Вот все это лежит сейчас на антресолях, и те люди, которые живут в моей квартире (они живут там для поддержания дома – «живите в доме, и не рухнет дом»), не будут эту елку собирать. И этот Дед Мороз, эта Снегурочка 70-х годов, эти игрушки разных лет – с 40-х по 80-е, – все это лежит, но никому не нужно. И вот огромная, теплая, бурная жизнь семьи, которая вокруг этого строилась, никому не нужна, от нее никого не осталось, кроме меня. Никто этого больше не помнит. И, конечно, я понимаю, что на фоне бомбежек Украины, на фоне разрушенных домов, на фоне разрушенной жизни, разрушенной инфраструктуры совершенно это не важно, моя память и все остальное. Но я не могу не видеть тихого огня, тихого и неслышного, который пожирает нашу жизнь и все, что в ней было.
Война выводит на поверхность бессмысленность человеческого существования. Вот это, может быть, самое страшное, что есть в войне. Но для меня очень мучительны детские мои воспоминания именно потому, что мне не с кем их share, не с кем их разделить. Они – моя индивидуальная собственность: больше, кроме меня, этого никто не помнит. Вот в этом, наверное, «пытки памяти», как говорила Новелла Матвеева. Это не роковая память и не модная сейчас «проработка травм», это не коллективная память. Нет, это именно ужас мысли, что все, чем мы жили, стало никому не нужным. И эта елка, которая была для всех довольно сакральна, и эти вещи: все утратило смысл. Но ведь это же сделала не только война. Так вообще делается, что жизнь каждого следующего поколения утрачивает смысл. Особенно в России, где работает цикл. Вот, наверное, об этом я бы предпочел говорить и думать, рассматривая травмы истории.
«Как вы относитесь к творчеству писательницы Амили Нотомб?» Я пытался читать две книги, но ничего не испытал. Утешаюсь тем, что это мои несовершенства.
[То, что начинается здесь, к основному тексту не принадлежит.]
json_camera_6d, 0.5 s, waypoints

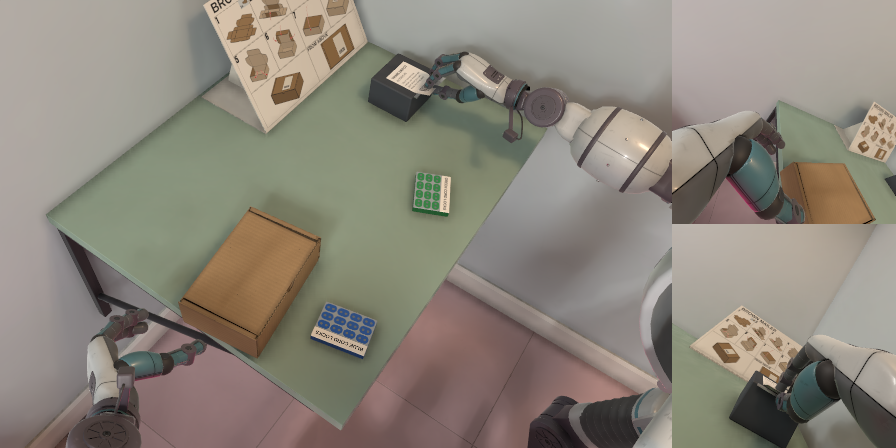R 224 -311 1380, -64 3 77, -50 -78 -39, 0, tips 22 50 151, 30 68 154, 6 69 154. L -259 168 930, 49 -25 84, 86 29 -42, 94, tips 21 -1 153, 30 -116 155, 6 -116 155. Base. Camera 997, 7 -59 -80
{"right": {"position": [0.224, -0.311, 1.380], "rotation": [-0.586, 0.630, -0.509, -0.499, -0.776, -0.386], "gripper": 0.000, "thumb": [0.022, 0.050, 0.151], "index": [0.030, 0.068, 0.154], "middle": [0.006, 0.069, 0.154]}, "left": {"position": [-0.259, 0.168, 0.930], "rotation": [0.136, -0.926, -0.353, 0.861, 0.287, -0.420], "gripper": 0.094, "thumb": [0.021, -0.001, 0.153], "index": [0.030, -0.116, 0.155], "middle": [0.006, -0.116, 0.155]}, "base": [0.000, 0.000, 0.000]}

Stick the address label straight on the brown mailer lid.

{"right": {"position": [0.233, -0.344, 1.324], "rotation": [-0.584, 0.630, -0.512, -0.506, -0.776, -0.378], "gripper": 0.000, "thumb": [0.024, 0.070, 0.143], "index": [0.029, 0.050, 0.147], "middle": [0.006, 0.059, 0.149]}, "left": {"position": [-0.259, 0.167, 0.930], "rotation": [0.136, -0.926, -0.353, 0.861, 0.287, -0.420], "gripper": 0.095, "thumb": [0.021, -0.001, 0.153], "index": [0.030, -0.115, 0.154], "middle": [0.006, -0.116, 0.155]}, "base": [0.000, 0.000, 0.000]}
«Кончился ли постмодернизм? Возвращается ли эпоха модерна?» Спрашивает человек под ником dada: вероятно, имеются в виду дадаисты. Постмодернизм не кончился, как никогда не кончатся попытки трэшевой культуры, культуры больших батальонов осваивать утонченные, маргинальные техники модернистов. Никогда не кончатся попытки массовой культуры посягать на элитарность. Поэтому постмодерн будет всегда, но придавать ему серьезный смысл, говорить о снятии бинарных оппозиций, выводить целую философию из постмодерна, – да, это кончилось.
Я могу сказать, почему. Постмодерн – это антимодерн. Вообще любой «пост» – это всегда «анти». Отказ от бинарной системы ценностей, боюсь, приводит к деградации – моральной и умственной. Так что никакого постмодерна, собственно говоря, нет, если не брать ситуацию всемирной усталости от ХХ века. Но вот модерн, метамодерн существует. Существует модерновый взгляд на вещи.
«Продолжаете ли вы верить в чудо, что будете встречать Новый год в студии «Эха Москвы»?» Продолжаю, конечно, но я легко допускаю, что пройдена еще одна развилка, и Россию с Новым годом будет поздравлять тот же самый человек. Хотя уж, конечно, на его бы месте, как отказался бы от Федерального собрания, так и отказался бы от поздравления. Вы хотели, чтоб было беспразднично? Может быть, такая пустынная, таинственная Москва, абсолютно темная в ожидании событий – это было бы гораздо интереснее и увлекательнее, чем любые поздравления по телевизору. Тем более, в этих поздравлениях, как и во всех речах российской власти, нет ни одного слова правды, ни полупроцента правды.
Был шанс, что будем встречать на «Эхе». Но за десять дней вряд ли что-то произойдет радикальное. Я думаю, что самые главные события произойдут весной этого года. Тут сразу же пишут: «Не кажетесь ли вы себе идиотом, повторяя прогнозы?»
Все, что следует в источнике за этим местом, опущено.